Um economista me contou, não faz
muito tempo, sobre sua surpresa ao notar a presença de uma figura destoante
durante uma discussão sobre custos de saúde realizada nos Estados Unidos. O
sujeito acompanhava os debates atentamente, mas parecia um estranho no ninho.
Nada de paletó, gravata nem qualquer outro sinal previsível no ambiente
corporativo da indústria da saúde.
“O cara parecia o Magnum”, me disse
ele. A referência é antiga, mas a comparação faz sentido. Sucesso da TV
americana nos anos 80, Magnum era uma série de ação sobre um ex-oficial da
inteligência americana que se tornara investigador particular.

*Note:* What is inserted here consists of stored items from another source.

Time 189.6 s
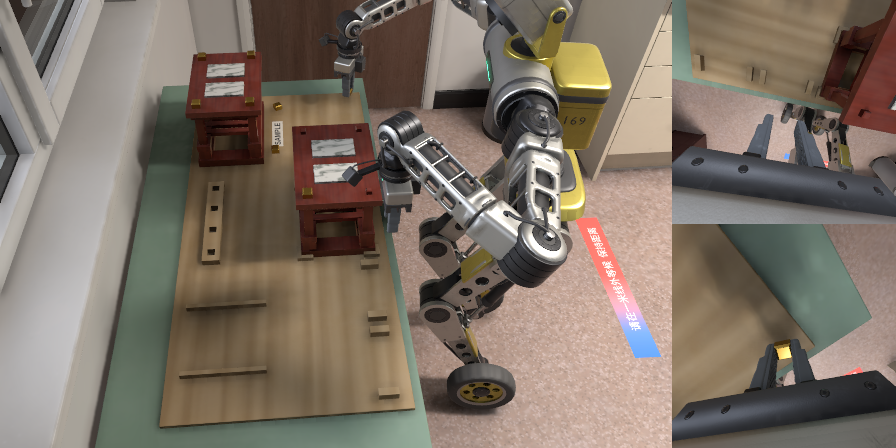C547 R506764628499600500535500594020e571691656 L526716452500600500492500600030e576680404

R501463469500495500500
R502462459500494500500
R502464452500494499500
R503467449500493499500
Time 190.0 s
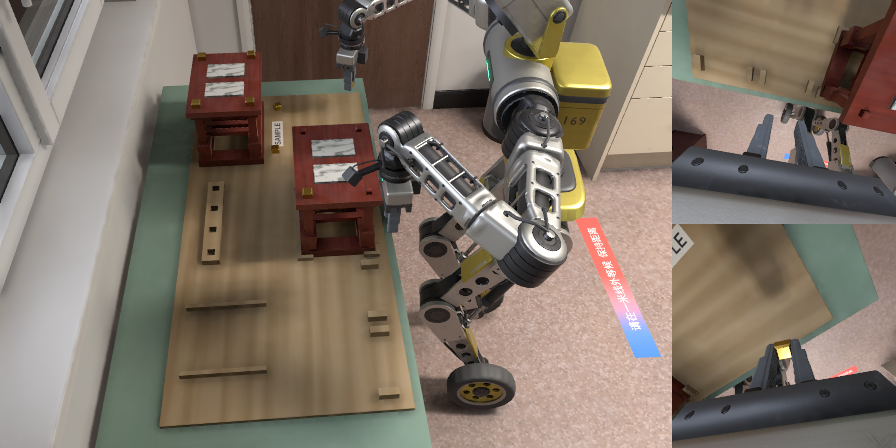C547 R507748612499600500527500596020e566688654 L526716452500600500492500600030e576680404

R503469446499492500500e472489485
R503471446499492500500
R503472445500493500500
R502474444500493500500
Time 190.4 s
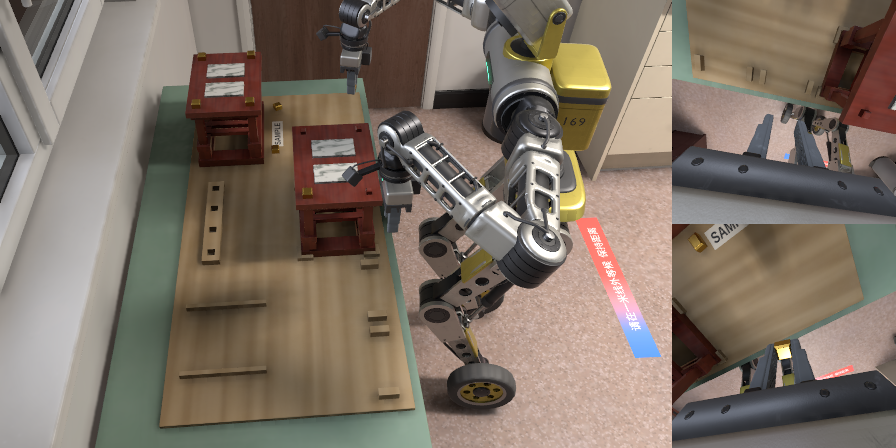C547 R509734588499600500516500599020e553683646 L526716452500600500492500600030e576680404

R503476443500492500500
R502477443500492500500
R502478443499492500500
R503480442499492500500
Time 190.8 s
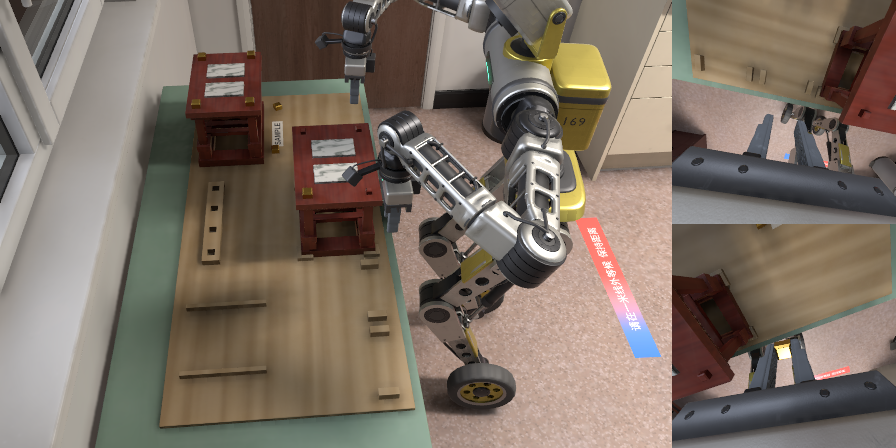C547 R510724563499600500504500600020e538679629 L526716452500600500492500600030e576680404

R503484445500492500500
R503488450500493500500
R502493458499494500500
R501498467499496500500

O personagem era musculoso, usava
bigode, óculos escuros, boné, anelão. Tinha “cara” de policial, segundo a mais
estereotipada visão da profissão. Era interpretado por Tom Selleck. Sim, o
mesmo ator que na semana passada foi acusado de roubar água de um hidrante público na
Califórnia.
O ator Tom Selleck, interpretando o personagem Magnum (Foto: Everett
Collection)
Curioso, o economista puxou papo e
descobriu o que aquele sujeito estranho fazia ali. Ele era, de fato, um
policial. Trabalhava na divisão de investigação de crimes contra a
saúde do FBI, a agência federal americana. E como tinha trabalho!
No dia em que conversamos, o
economista se lembrou dessa história para reforçar a ideia de que o Brasil
precisava, com urgência, criar um grupo de investigadores dedicados
exclusivamente a esse tipo de crime.
Não é de hoje que as denúncias de
desvios de conduta, corrupção ou de roubo descarado dos poucos recursos da saúde
revoltam os brasileiros. O que faltava era admitir, de forma oficial, que a saúde
brasileira virou caso de polícia.
Isso aconteceu na semana passada.
Segundo o ministro da saúde Arthur Chioro, aPolícia Federal terá uma divisão
para apurar apenas crimes contra a saúde. O governo também enviará ao
Congresso um projeto de lei para criminalizar fraudes na prescrição e comércio
de dispositivos médicos implantáveis, como órteses e próteses.
Nos últimos anos, a máfia das
próteses foi denunciada por diversos veículos da imprensa. No Paraná, as
irregularidades deram origem a uma CPI na Assembleia Legislativa, mas o governo
federal só criou um grupo de trabalho para discutir o assunto em janeiro,
depois da contundente reportagem do programa Fantástico, da TV
Globo.
Os jornalistas denunciaram as fraudes
no comércio desses equipamentos em hospitais da rede pública e os métodos
questionáveis usados pelos fabricantes para estimular o uso (desnecessário, em
muitos casos) de seus produtos em instituições privadas.
Segundo o projeto de lei proposto
pelo Ministério da Saúde, a obtenção de lucro ou vantagem ilícita na venda, prescrição
ou uso desses produtos passa a ser crime. O governo também pretende monitorar o
mercado, por meio da padronização das nomenclaturas e de sistemas de informação
mais eficientes.
Essa é uma área que precisa de um choque
de transparência. Hoje ninguém sabe quanto valem os produtos. Nem mesmo os
hospitais, os planos de saúde, os governos e, muito menos, os pacientes.
Os distribuidores não têm tabela de
preço. De cada hospital, cobram um valor diferente. Esse sistema é um terreno
fértil para fraudes e um incentivo ao desperdício, como ÉPOCA contou nesta reportagem. Há casos em que o médico indica
ao hospital a empresa que fornece o material e, ao mesmo tempo, recebe dinheiro
do fabricante.
Do jeito como a saúde funciona no
Brasil, toda a estrutura se volta para incentivar as fraudes e o aumento de
custos. Quando o mercado não é capaz de resolver tantas falhas do próprio
sistema – como o caso da assimetria de informação que compromete a comparação
de preço e qualidade – cabe ao governo criar mecanismos de transparência e
incentivar a concorrência.
É preciso lançar luzes sobre esse
mercado doente e punir com rigor aqueles que fraudam descaradamente a saúde
brasileira. O que eu e você podemos fazer? Não silenciar diante dos desvios e
denunciá-los às autoridades competentes. Trabalho não faltará ao novo grupo da
Polícia Federal. O Magnum do FBI que o diga.